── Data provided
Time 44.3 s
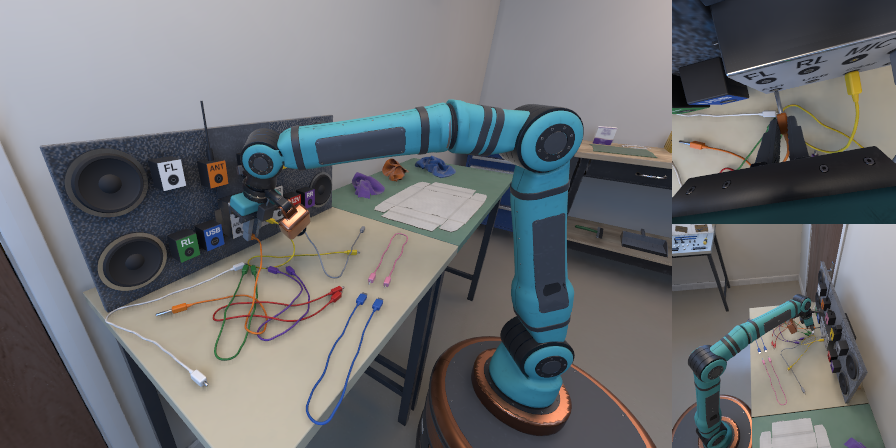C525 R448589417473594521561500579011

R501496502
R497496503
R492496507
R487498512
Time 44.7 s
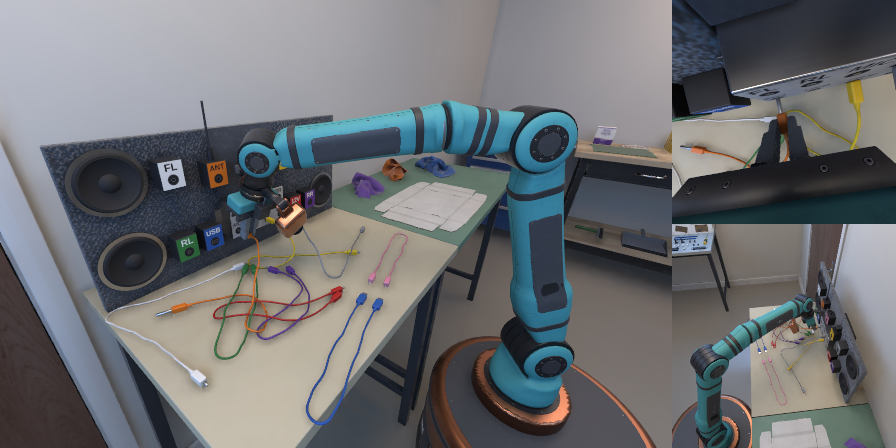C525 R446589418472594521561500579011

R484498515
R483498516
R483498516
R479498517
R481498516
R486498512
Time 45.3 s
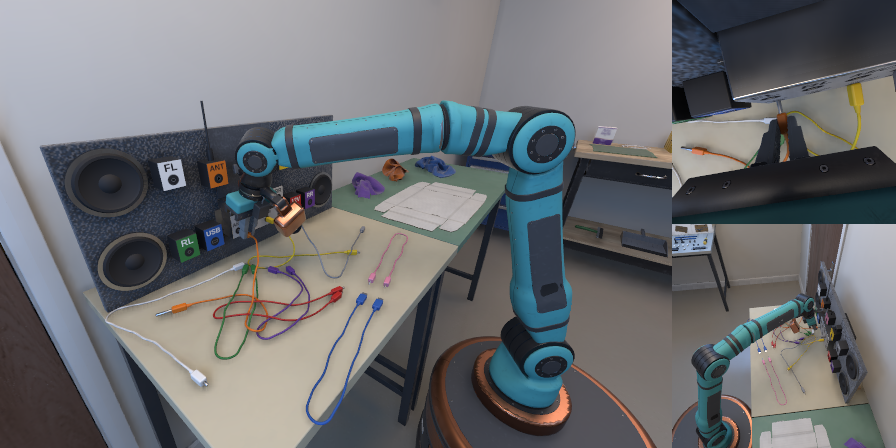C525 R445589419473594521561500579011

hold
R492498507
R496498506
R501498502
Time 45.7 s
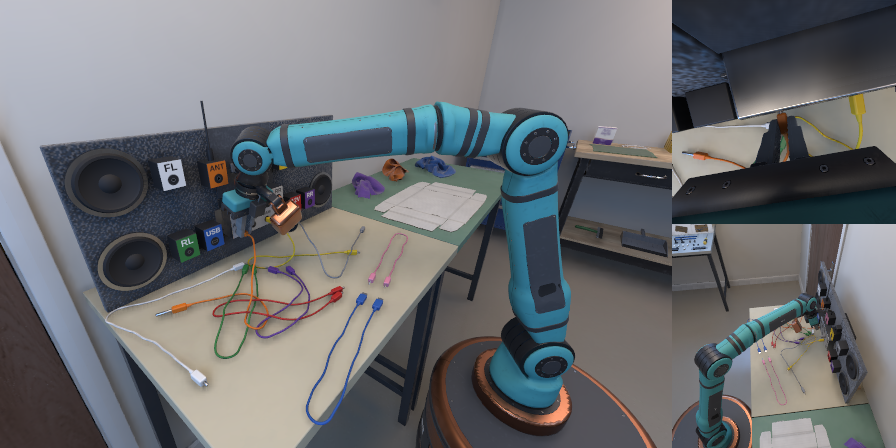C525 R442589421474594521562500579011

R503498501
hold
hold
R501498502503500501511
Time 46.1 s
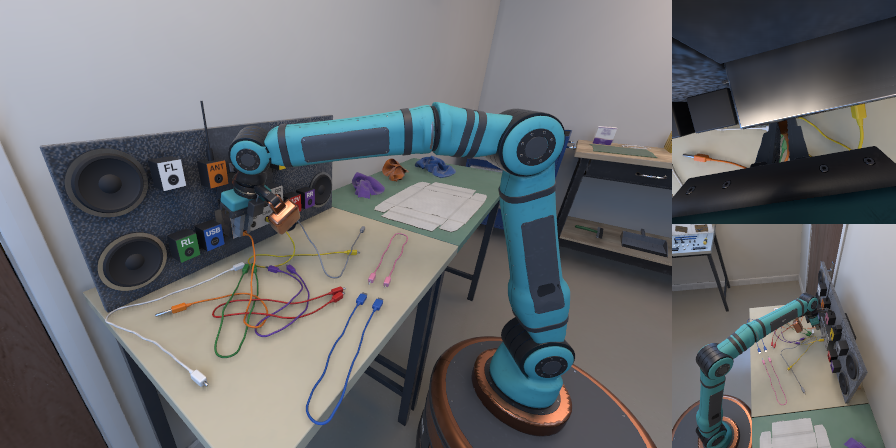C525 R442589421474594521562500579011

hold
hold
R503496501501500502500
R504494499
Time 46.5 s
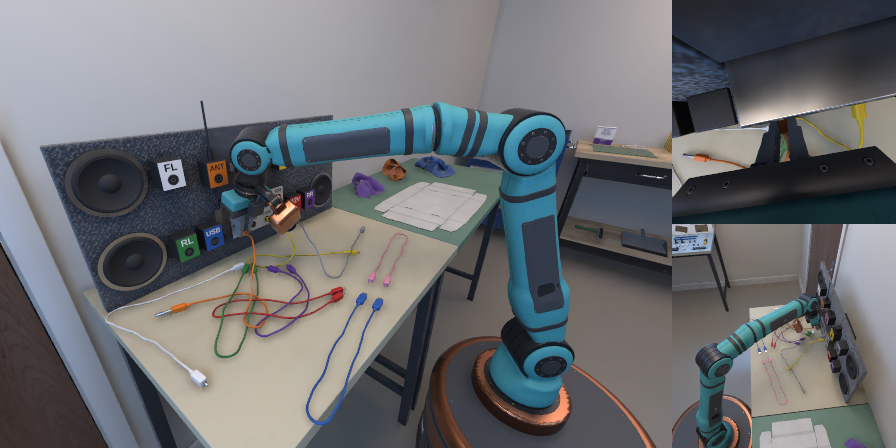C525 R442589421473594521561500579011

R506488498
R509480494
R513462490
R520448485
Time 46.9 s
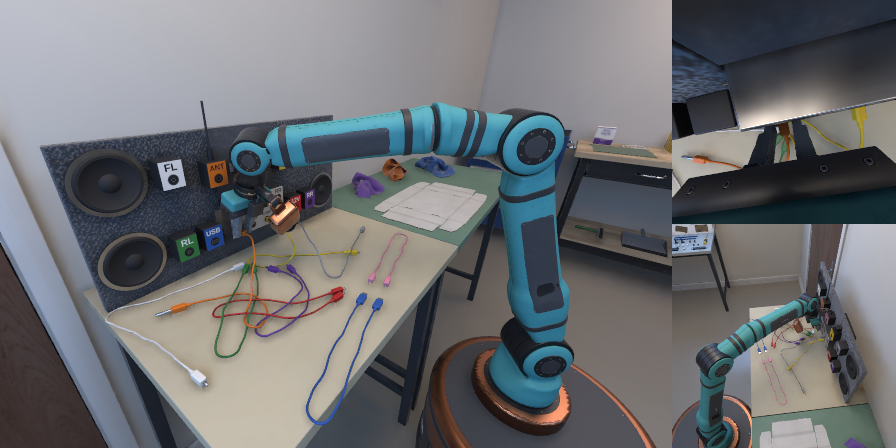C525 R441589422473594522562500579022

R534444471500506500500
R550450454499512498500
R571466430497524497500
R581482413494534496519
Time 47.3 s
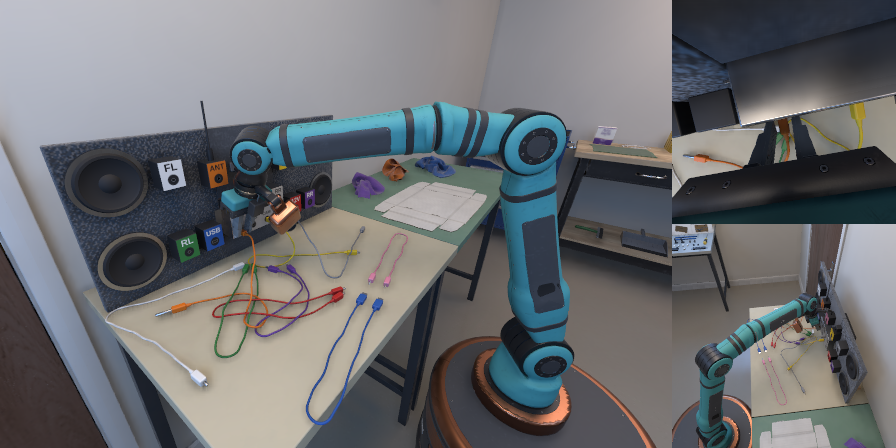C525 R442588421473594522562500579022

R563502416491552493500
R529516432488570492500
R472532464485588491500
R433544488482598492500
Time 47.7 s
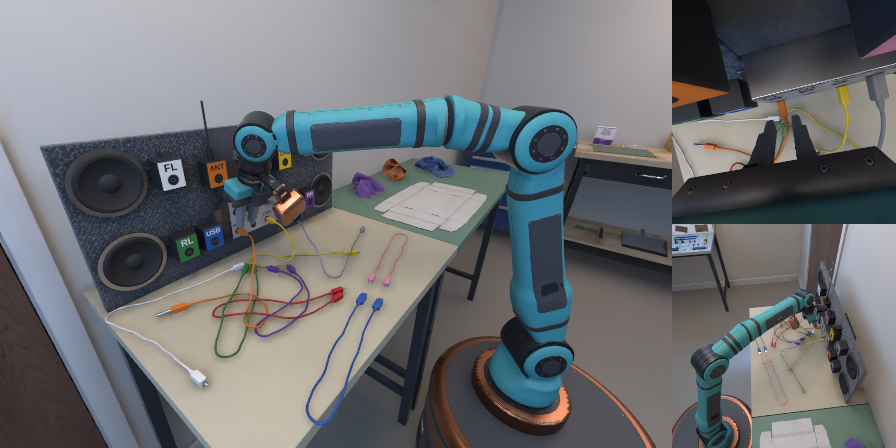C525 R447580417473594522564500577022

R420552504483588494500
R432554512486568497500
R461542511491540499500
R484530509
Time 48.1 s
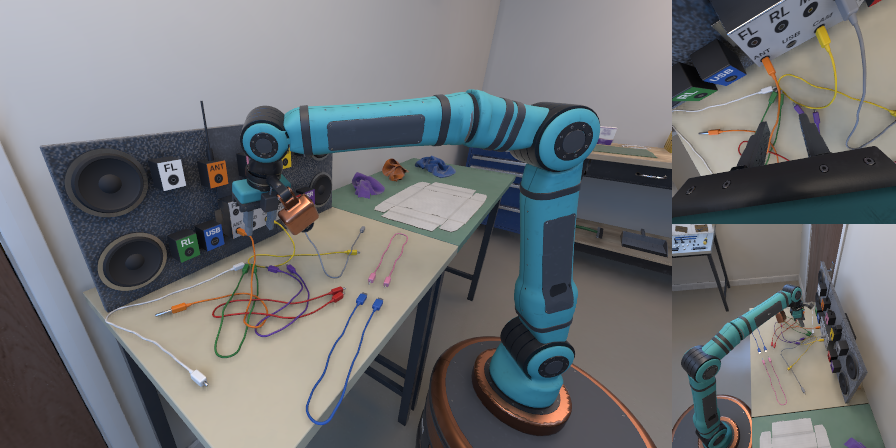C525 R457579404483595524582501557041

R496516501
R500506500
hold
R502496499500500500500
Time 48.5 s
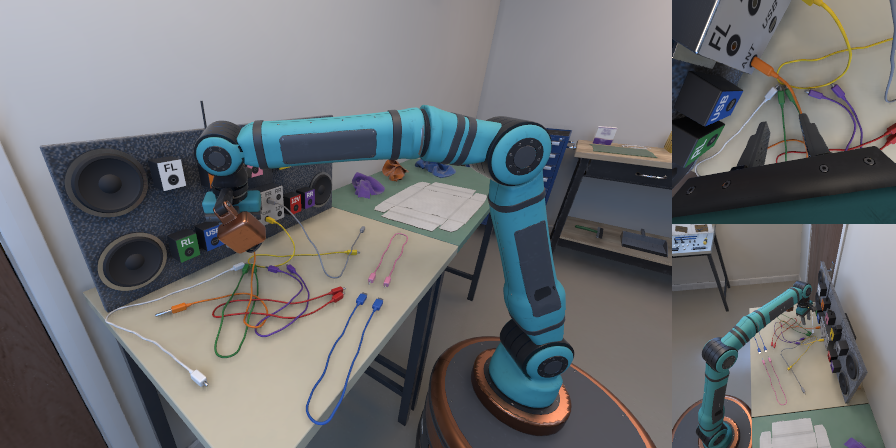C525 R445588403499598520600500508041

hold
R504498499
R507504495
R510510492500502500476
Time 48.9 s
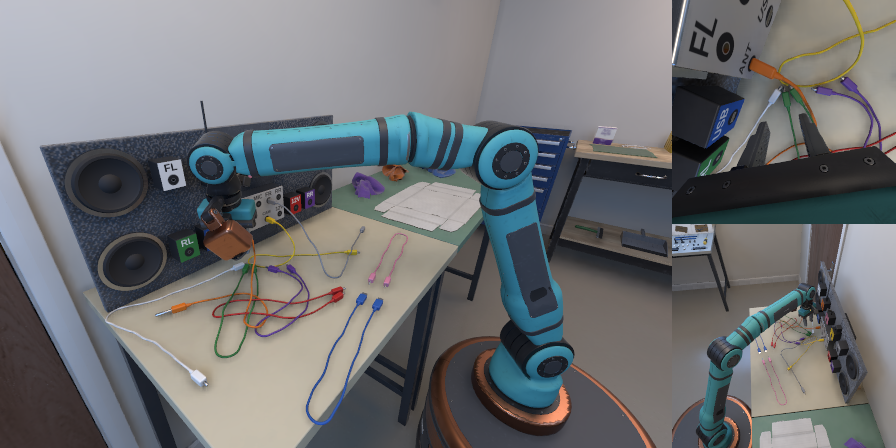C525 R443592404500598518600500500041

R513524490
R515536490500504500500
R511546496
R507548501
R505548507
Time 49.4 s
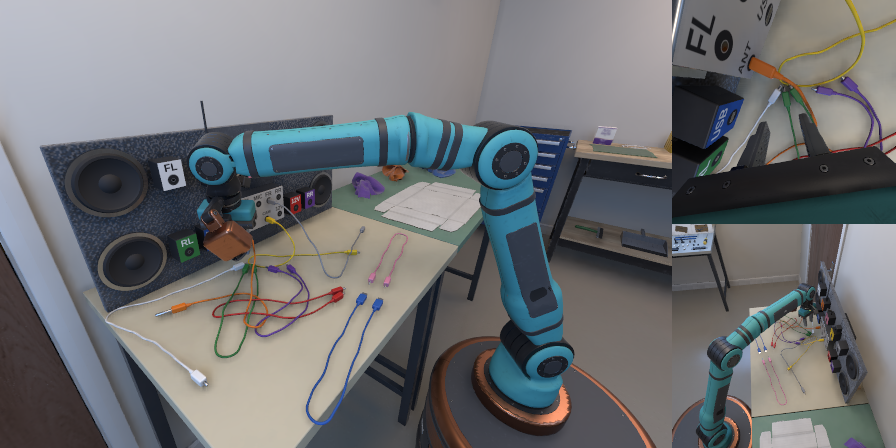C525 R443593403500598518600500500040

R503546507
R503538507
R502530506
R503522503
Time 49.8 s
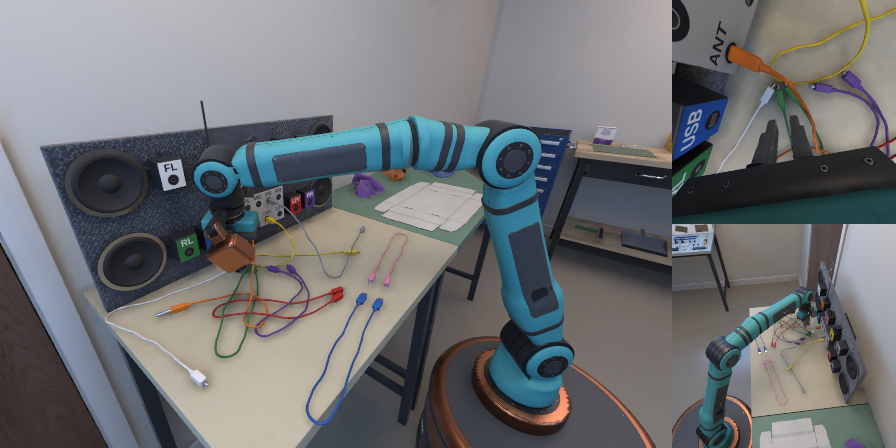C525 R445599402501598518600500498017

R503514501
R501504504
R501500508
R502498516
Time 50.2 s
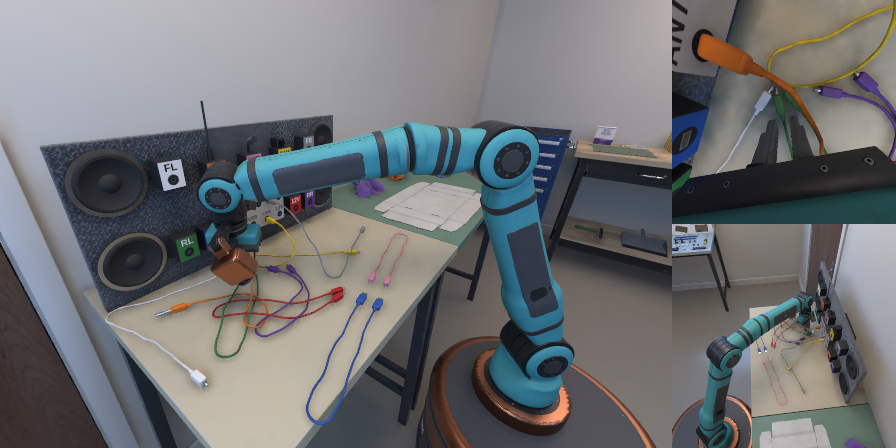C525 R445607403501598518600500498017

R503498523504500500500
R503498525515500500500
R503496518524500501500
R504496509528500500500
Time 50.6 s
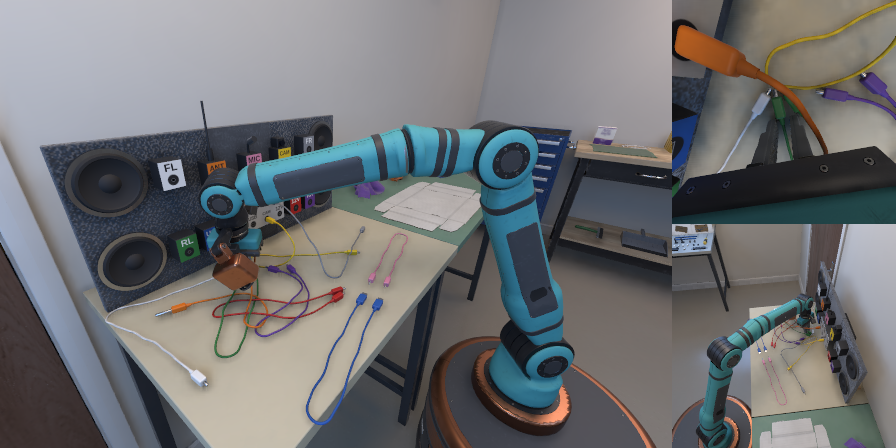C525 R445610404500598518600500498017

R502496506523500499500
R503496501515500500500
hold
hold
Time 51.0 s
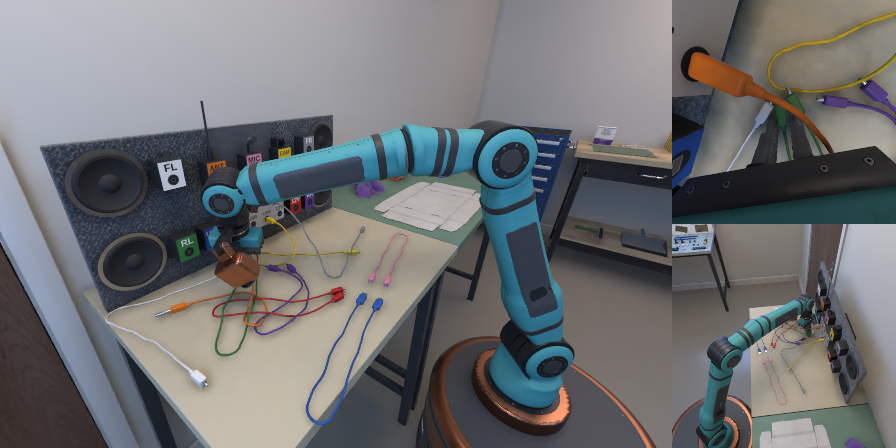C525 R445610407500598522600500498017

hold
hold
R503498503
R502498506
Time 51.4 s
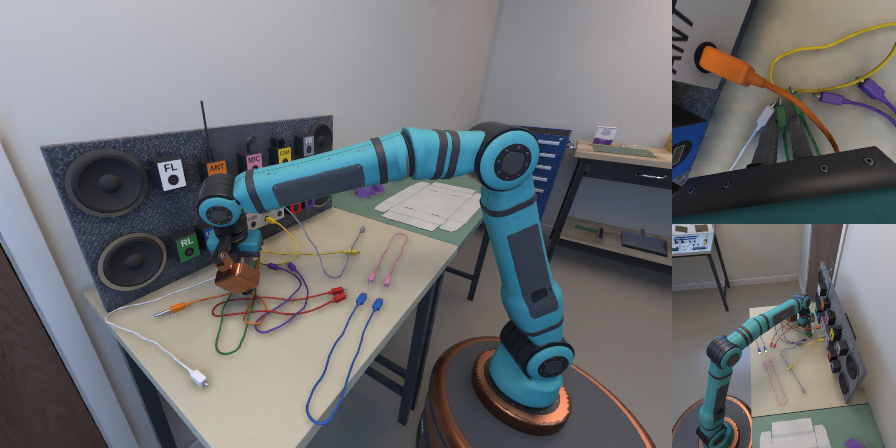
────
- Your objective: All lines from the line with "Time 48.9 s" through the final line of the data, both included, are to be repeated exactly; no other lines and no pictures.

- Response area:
Time 48.9 s
C525 R443592404500598518600500500041

R513524490
R515536490500504500500
R511546496
R507548501
R505548507
Time 49.4 s
C525 R443593403500598518600500500040

R503546507
R503538507
R502530506
R503522503
Time 49.8 s
C525 R445599402501598518600500498017

R503514501
R501504504
R501500508
R502498516
Time 50.2 s
C525 R445607403501598518600500498017

R503498523504500500500
R503498525515500500500
R503496518524500501500
R504496509528500500500
Time 50.6 s
C525 R445610404500598518600500498017

R502496506523500499500
R503496501515500500500
hold
hold
Time 51.0 s
C525 R445610407500598522600500498017

hold
hold
R503498503
R502498506
Time 51.4 s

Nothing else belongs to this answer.